In the world of cybersecurity, the threat of phishing scams looms large as threat actors continue to employ deceptive tactics to steal valuable information from unsuspecting individuals. Phishing is a form of social engineering that preys on human trust and confidence, making it a cost-effective method for cybercriminals seeking unauthorized access and identity theft.
Recently, cybersecurity researchers at Lookout uncovered a new and sophisticated phishing attack that targets users by tricking them into sharing their login credentials through a Single Sign-On (SSO) based scam. This type of attack is particularly alarming as it leverages legitimate authentication processes to deceive victims into divulging sensitive information.
The phishing kit discovered by Lookout is specifically designed to target users in the United States, focusing on popular platforms and organizations such as the Federal Communications Commission (FCC), Binance, Coinbase, Gemini, Kraken, ShakePay, Caleb & Brown, Trezor, AOL, Gmail, iCloud, Okta, Outlook, Twitter, and Yahoo. By impersonating these reputable entities, cybercriminals are able to lure victims into providing their login details unknowingly.
The fraudulent domain identified by Lookout, “fcc-okta[.]com,” closely mimics the FCC’s genuine SSO page, complete with a captcha mechanism to evade detection and enhance credibility. Unlike traditional phishing kits that rush victims for their credentials, this sophisticated scam delays victims and adapts to modern security measures like Multi-Factor Authentication (MFA) awareness.
Through automated analysis, Lookout uncovered an admin console monitoring the phishing page, providing insight into the threat actor’s operations. Each victim entry generates a new row in the system, allowing the cybercriminal to choose where to redirect victims after they have provided their login details. Additionally, the phishing kit includes functionalities to customize redirects based on the type of MFA request, whether it be through an authenticator app or SMS.
The investigation into the phishing kit revealed a clear focus on cryptocurrency and SSO platforms, with a particular emphasis on mimicking the FCC Okta page and other prominent brands. Lookout identified sites utilizing the phishing kit under the C2 domain official-server[.]com, with notable targets including employees from Binance and Coinbase, with Coinbase being the most frequently targeted.
Furthermore, new domains linked to original-backend[.]com have been observed since February 21, indicating an ongoing operation by the threat actor. The phishing kit files collected by Lookout include the C2 URL, data collection logic, and style sheets used to create convincing replica pages of legitimate websites like Coinbase.
Despite efforts to combat the scam, over 100 victims have already fallen prey to the phishing attack, with active sites continuing to collect data. Victims have described the threat actor as “American” and highly skilled, highlighting the sophistication of the operation. The attack primarily targets mobile devices, particularly iOS and Android devices in the United States.
To protect against malware threats delivered via phishing kits, organizations can leverage solutions like Perimeter81’s malware protection to safeguard networks from Trojans, ransomware, spyware, rootkits, worms, and zero-day exploits.
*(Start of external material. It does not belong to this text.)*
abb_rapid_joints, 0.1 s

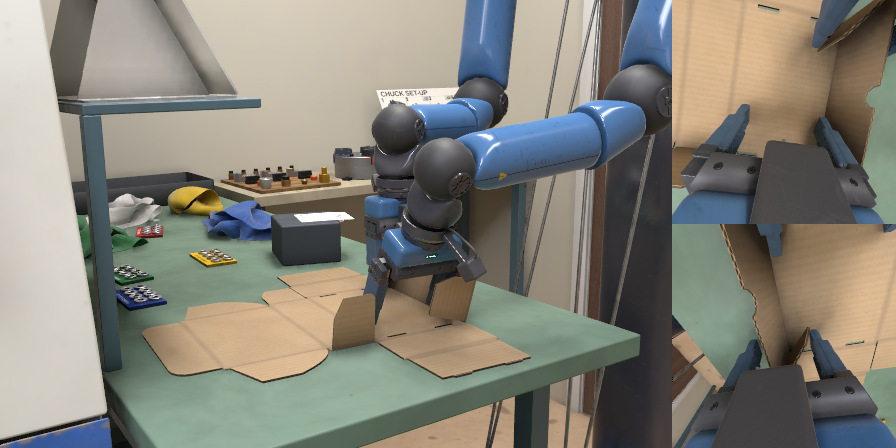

These malicious entities pose a significant threat to network security and can cause severe damage if left unchecked.
In conclusion, the discovery of this new SSO-based phishing attack underscores the ongoing challenges posed by cybercriminals in exploiting human vulnerabilities for financial gain. It serves as a stark reminder for individuals and organizations alike to exercise caution and vigilance when sharing sensitive information online to mitigate the risk of falling victim to such sophisticated scams.